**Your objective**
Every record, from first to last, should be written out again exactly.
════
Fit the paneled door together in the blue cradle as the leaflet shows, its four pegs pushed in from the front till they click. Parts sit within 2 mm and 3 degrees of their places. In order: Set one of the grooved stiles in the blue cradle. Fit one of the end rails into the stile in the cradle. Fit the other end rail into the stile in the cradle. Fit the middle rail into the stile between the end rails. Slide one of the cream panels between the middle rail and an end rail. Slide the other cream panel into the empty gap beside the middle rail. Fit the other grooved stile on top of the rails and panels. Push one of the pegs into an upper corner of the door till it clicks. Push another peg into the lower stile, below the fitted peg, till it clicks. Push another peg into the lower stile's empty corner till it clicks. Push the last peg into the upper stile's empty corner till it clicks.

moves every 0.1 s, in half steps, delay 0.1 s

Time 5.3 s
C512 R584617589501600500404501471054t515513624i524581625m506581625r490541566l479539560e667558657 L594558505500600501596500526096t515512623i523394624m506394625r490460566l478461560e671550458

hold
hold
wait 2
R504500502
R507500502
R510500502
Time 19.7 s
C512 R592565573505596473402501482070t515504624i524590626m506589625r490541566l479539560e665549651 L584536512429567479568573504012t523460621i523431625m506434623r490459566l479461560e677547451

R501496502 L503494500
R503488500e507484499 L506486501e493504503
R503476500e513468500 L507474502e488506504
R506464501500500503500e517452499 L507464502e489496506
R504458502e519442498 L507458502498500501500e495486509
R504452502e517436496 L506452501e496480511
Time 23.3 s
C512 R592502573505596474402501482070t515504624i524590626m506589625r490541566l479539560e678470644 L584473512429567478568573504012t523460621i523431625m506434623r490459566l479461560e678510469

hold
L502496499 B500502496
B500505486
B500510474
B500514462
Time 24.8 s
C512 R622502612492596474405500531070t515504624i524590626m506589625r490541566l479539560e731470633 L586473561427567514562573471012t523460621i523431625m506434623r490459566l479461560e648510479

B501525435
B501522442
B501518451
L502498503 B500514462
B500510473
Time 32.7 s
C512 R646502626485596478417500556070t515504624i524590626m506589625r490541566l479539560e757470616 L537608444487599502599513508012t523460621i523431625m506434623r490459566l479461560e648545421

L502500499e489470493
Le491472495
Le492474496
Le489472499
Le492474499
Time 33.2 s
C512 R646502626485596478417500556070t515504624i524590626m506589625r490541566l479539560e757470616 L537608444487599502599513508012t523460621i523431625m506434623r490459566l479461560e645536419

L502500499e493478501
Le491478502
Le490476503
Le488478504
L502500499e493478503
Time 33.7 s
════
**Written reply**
Fit the paneled door together in the blue cradle as the leaflet shows, its four pegs pushed in from the front till they click. Parts sit within 2 mm and 3 degrees of their places. In order: Set one of the grooved stiles in the blue cradle. Fit one of the end rails into the stile in the cradle. Fit the other end rail into the stile in the cradle. Fit the middle rail into the stile between the end rails. Slide one of the cream panels between the middle rail and an end rail. Slide the other cream panel into the empty gap beside the middle rail. Fit the other grooved stile on top of the rails and panels. Push one of the pegs into an upper corner of the door till it clicks. Push another peg into the lower stile, below the fitted peg, till it clicks. Push another peg into the lower stile's empty corner till it clicks. Push the last peg into the upper stile's empty corner till it clicks.

moves every 0.1 s, in half steps, delay 0.1 s

Time 5.3 s
C512 R584617589501600500404501471054t515513624i524581625m506581625r490541566l479539560e667558657 L594558505500600501596500526096t515512623i523394624m506394625r490460566l478461560e671550458

hold
hold
wait 2
R504500502
R507500502
R510500502
Time 19.7 s
C512 R592565573505596473402501482070t515504624i524590626m506589625r490541566l479539560e665549651 L584536512429567479568573504012t523460621i523431625m506434623r490459566l479461560e677547451

R501496502 L503494500
R503488500e507484499 L506486501e493504503
R503476500e513468500 L507474502e488506504
R506464501500500503500e517452499 L507464502e489496506
R504458502e519442498 L507458502498500501500e495486509
R504452502e517436496 L506452501e496480511
Time 23.3 s
C512 R592502573505596474402501482070t515504624i524590626m506589625r490541566l479539560e678470644 L584473512429567478568573504012t523460621i523431625m506434623r490459566l479461560e678510469

hold
L502496499 B500502496
B500505486
B500510474
B500514462
Time 24.8 s
C512 R622502612492596474405500531070t515504624i524590626m506589625r490541566l479539560e731470633 L586473561427567514562573471012t523460621i523431625m506434623r490459566l479461560e648510479

B501525435
B501522442
B501518451
L502498503 B500514462
B500510473
Time 32.7 s
C512 R646502626485596478417500556070t515504624i524590626m506589625r490541566l479539560e757470616 L537608444487599502599513508012t523460621i523431625m506434623r490459566l479461560e648545421

L502500499e489470493
Le491472495
Le492474496
Le489472499
Le492474499
Time 33.2 s
C512 R646502626485596478417500556070t515504624i524590626m506589625r490541566l479539560e757470616 L537608444487599502599513508012t523460621i523431625m506434623r490459566l479461560e645536419

L502500499e493478501
Le491478502
Le490476503
Le488478504
L502500499e493478503
Time 33.7 s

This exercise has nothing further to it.